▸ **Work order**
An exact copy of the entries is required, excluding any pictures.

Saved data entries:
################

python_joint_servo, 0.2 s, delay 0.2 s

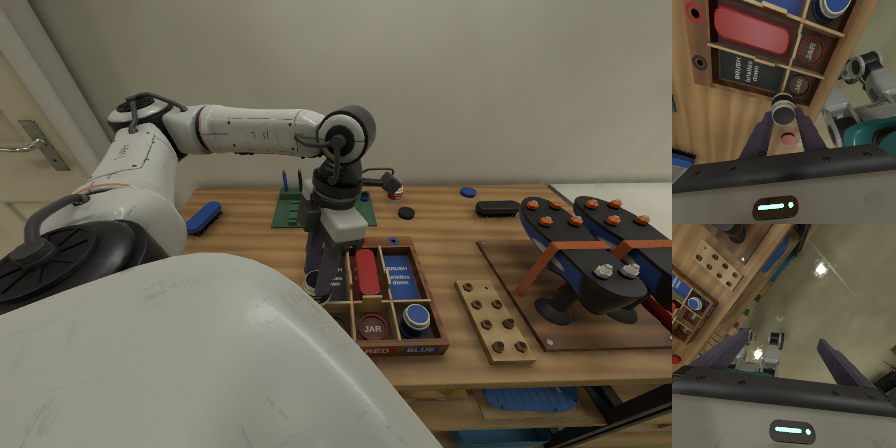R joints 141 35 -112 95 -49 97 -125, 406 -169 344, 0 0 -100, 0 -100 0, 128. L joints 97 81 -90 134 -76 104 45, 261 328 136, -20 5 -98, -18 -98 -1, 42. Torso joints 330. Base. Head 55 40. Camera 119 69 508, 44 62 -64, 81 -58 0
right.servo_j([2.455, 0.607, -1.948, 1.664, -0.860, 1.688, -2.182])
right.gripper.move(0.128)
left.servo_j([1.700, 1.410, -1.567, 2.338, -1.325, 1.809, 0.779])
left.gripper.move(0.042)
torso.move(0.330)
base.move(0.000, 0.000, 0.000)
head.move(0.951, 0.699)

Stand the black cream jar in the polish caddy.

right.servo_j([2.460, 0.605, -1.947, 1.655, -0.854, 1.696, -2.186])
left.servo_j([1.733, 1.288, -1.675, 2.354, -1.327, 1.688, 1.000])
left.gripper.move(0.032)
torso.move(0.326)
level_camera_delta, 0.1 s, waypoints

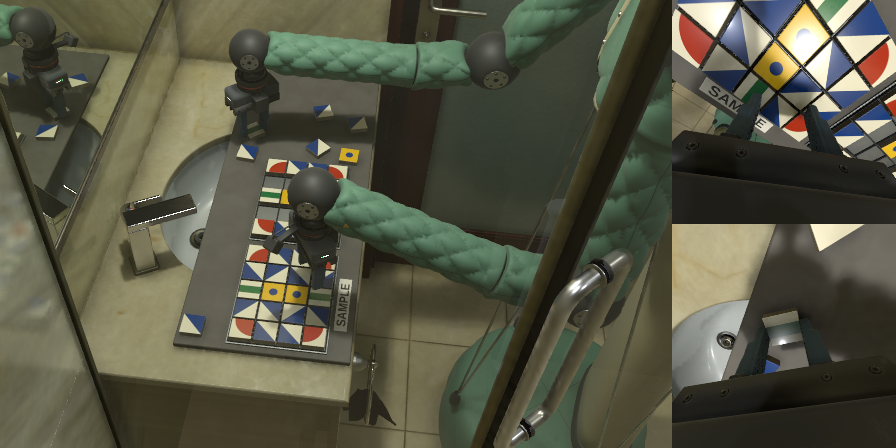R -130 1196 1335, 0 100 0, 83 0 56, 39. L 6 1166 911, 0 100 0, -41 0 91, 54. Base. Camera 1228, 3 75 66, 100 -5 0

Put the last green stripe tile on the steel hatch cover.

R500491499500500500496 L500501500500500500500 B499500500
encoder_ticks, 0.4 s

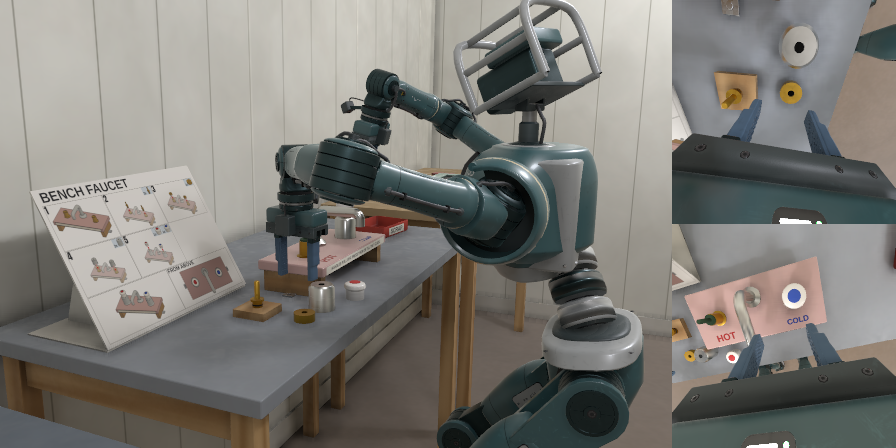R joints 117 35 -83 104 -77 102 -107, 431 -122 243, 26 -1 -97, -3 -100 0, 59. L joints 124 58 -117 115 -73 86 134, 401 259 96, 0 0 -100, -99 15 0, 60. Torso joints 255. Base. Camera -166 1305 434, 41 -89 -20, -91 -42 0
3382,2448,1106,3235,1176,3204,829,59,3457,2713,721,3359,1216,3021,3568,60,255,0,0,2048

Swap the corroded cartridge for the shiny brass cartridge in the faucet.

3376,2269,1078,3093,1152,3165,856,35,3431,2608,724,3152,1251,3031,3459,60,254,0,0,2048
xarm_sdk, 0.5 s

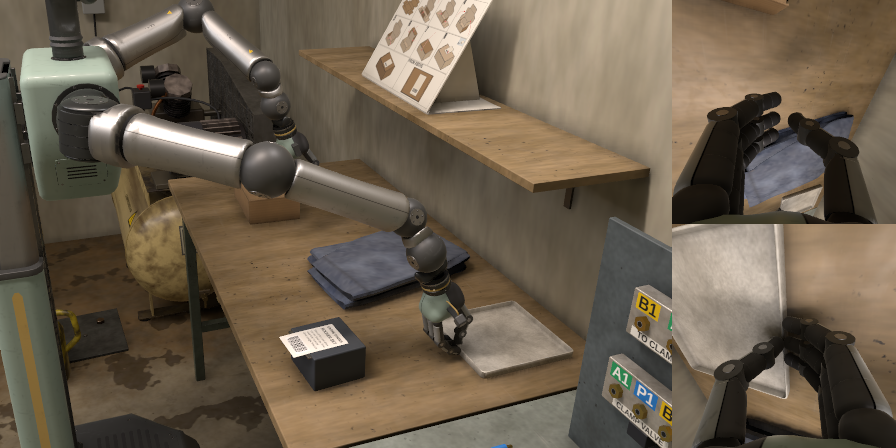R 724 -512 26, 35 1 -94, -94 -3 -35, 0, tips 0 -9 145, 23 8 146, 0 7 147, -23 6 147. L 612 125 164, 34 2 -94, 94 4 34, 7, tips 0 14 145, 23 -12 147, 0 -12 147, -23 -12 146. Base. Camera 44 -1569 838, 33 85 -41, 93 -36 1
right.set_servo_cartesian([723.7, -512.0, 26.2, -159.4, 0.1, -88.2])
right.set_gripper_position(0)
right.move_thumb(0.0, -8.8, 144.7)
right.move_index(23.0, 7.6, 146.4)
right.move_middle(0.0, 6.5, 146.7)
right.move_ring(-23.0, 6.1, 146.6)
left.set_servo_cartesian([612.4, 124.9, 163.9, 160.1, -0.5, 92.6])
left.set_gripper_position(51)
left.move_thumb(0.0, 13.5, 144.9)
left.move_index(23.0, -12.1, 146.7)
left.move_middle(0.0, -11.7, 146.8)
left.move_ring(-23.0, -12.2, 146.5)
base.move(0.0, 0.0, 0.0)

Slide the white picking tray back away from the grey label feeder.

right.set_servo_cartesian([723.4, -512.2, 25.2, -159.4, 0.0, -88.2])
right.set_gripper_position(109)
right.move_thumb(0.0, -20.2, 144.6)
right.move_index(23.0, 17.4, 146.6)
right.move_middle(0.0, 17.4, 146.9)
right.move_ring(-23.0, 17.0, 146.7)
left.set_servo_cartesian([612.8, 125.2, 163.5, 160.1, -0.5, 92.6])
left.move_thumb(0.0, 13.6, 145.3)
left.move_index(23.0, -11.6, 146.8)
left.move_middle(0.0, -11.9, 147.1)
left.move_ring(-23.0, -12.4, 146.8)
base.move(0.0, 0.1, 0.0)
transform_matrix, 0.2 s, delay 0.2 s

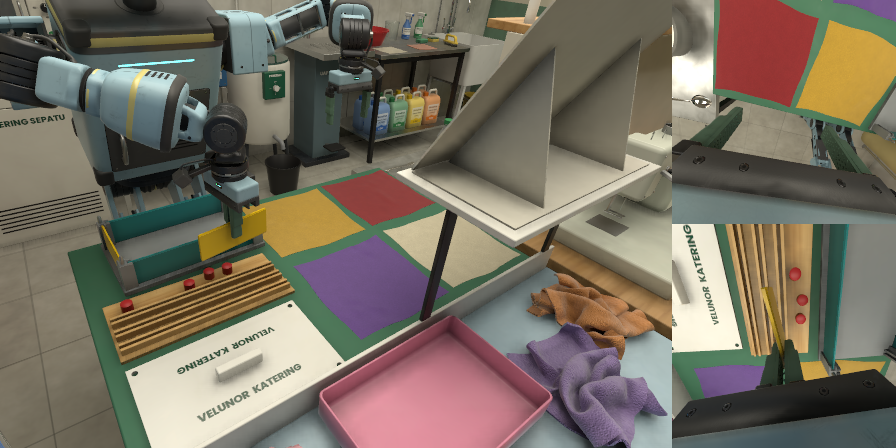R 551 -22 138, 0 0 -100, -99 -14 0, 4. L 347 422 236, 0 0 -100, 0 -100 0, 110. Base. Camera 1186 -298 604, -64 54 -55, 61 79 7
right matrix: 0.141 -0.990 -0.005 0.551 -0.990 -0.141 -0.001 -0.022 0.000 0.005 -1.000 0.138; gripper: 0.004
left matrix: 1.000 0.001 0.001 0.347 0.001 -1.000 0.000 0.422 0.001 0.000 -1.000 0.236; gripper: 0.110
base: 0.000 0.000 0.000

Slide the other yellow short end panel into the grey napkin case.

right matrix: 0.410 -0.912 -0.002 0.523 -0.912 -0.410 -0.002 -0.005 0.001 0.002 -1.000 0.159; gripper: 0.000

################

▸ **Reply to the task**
python_joint_servo, 0.2 s, delay 0.2 s

R joints 141 35 -112 95 -49 97 -125, 406 -169 344, 0 0 -100, 0 -100 0, 128. L joints 97 81 -90 134 -76 104 45, 261 328 136, -20 5 -98, -18 -98 -1, 42. Torso joints 330. Base. Head 55 40. Camera 119 69 508, 44 62 -64, 81 -58 0
right.servo_j([2.455, 0.607, -1.948, 1.664, -0.860, 1.688, -2.182])
right.gripper.move(0.128)
left.servo_j([1.700, 1.410, -1.567, 2.338, -1.325, 1.809, 0.779])
left.gripper.move(0.042)
torso.move(0.330)
base.move(0.000, 0.000, 0.000)
head.move(0.951, 0.699)

Stand the black cream jar in the polish caddy.

right.servo_j([2.460, 0.605, -1.947, 1.655, -0.854, 1.696, -2.186])
left.servo_j([1.733, 1.288, -1.675, 2.354, -1.327, 1.688, 1.000])
left.gripper.move(0.032)
torso.move(0.326)
level_camera_delta, 0.1 s, waypoints

R -130 1196 1335, 0 100 0, 83 0 56, 39. L 6 1166 911, 0 100 0, -41 0 91, 54. Base. Camera 1228, 3 75 66, 100 -5 0

Put the last green stripe tile on the steel hatch cover.

R500491499500500500496 L500501500500500500500 B499500500
encoder_ticks, 0.4 s

R joints 117 35 -83 104 -77 102 -107, 431 -122 243, 26 -1 -97, -3 -100 0, 59. L joints 124 58 -117 115 -73 86 134, 401 259 96, 0 0 -100, -99 15 0, 60. Torso joints 255. Base. Camera -166 1305 434, 41 -89 -20, -91 -42 0
3382,2448,1106,3235,1176,3204,829,59,3457,2713,721,3359,1216,3021,3568,60,255,0,0,2048

Swap the corroded cartridge for the shiny brass cartridge in the faucet.

3376,2269,1078,3093,1152,3165,856,35,3431,2608,724,3152,1251,3031,3459,60,254,0,0,2048
xarm_sdk, 0.5 s

R 724 -512 26, 35 1 -94, -94 -3 -35, 0, tips 0 -9 145, 23 8 146, 0 7 147, -23 6 147. L 612 125 164, 34 2 -94, 94 4 34, 7, tips 0 14 145, 23 -12 147, 0 -12 147, -23 -12 146. Base. Camera 44 -1569 838, 33 85 -41, 93 -36 1
right.set_servo_cartesian([723.7, -512.0, 26.2, -159.4, 0.1, -88.2])
right.set_gripper_position(0)
right.move_thumb(0.0, -8.8, 144.7)
right.move_index(23.0, 7.6, 146.4)
right.move_middle(0.0, 6.5, 146.7)
right.move_ring(-23.0, 6.1, 146.6)
left.set_servo_cartesian([612.4, 124.9, 163.9, 160.1, -0.5, 92.6])
left.set_gripper_position(51)
left.move_thumb(0.0, 13.5, 144.9)
left.move_index(23.0, -12.1, 146.7)
left.move_middle(0.0, -11.7, 146.8)
left.move_ring(-23.0, -12.2, 146.5)
base.move(0.0, 0.0, 0.0)

Slide the white picking tray back away from the grey label feeder.

right.set_servo_cartesian([723.4, -512.2, 25.2, -159.4, 0.0, -88.2])
right.set_gripper_position(109)
right.move_thumb(0.0, -20.2, 144.6)
right.move_index(23.0, 17.4, 146.6)
right.move_middle(0.0, 17.4, 146.9)
right.move_ring(-23.0, 17.0, 146.7)
left.set_servo_cartesian([612.8, 125.2, 163.5, 160.1, -0.5, 92.6])
left.move_thumb(0.0, 13.6, 145.3)
left.move_index(23.0, -11.6, 146.8)
left.move_middle(0.0, -11.9, 147.1)
left.move_ring(-23.0, -12.4, 146.8)
base.move(0.0, 0.1, 0.0)
transform_matrix, 0.2 s, delay 0.2 s

R 551 -22 138, 0 0 -100, -99 -14 0, 4. L 347 422 236, 0 0 -100, 0 -100 0, 110. Base. Camera 1186 -298 604, -64 54 -55, 61 79 7
right matrix: 0.141 -0.990 -0.005 0.551 -0.990 -0.141 -0.001 -0.022 0.000 0.005 -1.000 0.138; gripper: 0.004
left matrix: 1.000 0.001 0.001 0.347 0.001 -1.000 0.000 0.422 0.001 0.000 -1.000 0.236; gripper: 0.110
base: 0.000 0.000 0.000

Slide the other yellow short end panel into the grey napkin case.

right matrix: 0.410 -0.912 -0.002 0.523 -0.912 -0.410 -0.002 -0.005 0.001 0.002 -1.000 0.159; gripper: 0.000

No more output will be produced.